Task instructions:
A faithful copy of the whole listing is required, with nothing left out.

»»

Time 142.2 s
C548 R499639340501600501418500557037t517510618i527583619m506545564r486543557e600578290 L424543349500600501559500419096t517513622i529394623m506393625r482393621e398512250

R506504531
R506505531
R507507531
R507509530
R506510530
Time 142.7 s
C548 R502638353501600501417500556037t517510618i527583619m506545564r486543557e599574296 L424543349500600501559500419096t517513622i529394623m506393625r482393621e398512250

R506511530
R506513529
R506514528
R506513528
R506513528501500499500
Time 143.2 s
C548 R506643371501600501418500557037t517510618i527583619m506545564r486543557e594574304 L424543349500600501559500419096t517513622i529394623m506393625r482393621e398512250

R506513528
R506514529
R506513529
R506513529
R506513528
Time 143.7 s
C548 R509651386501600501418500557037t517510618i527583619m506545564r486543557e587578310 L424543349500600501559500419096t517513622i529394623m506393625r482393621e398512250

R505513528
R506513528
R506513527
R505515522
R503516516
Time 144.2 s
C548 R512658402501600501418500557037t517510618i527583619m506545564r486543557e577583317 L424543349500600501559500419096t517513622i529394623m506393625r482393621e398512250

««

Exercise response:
Time 142.2 s
C548 R499639340501600501418500557037t517510618i527583619m506545564r486543557e600578290 L424543349500600501559500419096t517513622i529394623m506393625r482393621e398512250

R506504531
R506505531
R507507531
R507509530
R506510530
Time 142.7 s
C548 R502638353501600501417500556037t517510618i527583619m506545564r486543557e599574296 L424543349500600501559500419096t517513622i529394623m506393625r482393621e398512250

R506511530
R506513529
R506514528
R506513528
R506513528501500499500
Time 143.2 s
C548 R506643371501600501418500557037t517510618i527583619m506545564r486543557e594574304 L424543349500600501559500419096t517513622i529394623m506393625r482393621e398512250

R506513528
R506514529
R506513529
R506513529
R506513528
Time 143.7 s
C548 R509651386501600501418500557037t517510618i527583619m506545564r486543557e587578310 L424543349500600501559500419096t517513622i529394623m506393625r482393621e398512250

R505513528
R506513528
R506513527
R505515522
R503516516
Time 144.2 s
C548 R512658402501600501418500557037t517510618i527583619m506545564r486543557e577583317 L424543349500600501559500419096t517513622i529394623m506393625r482393621e398512250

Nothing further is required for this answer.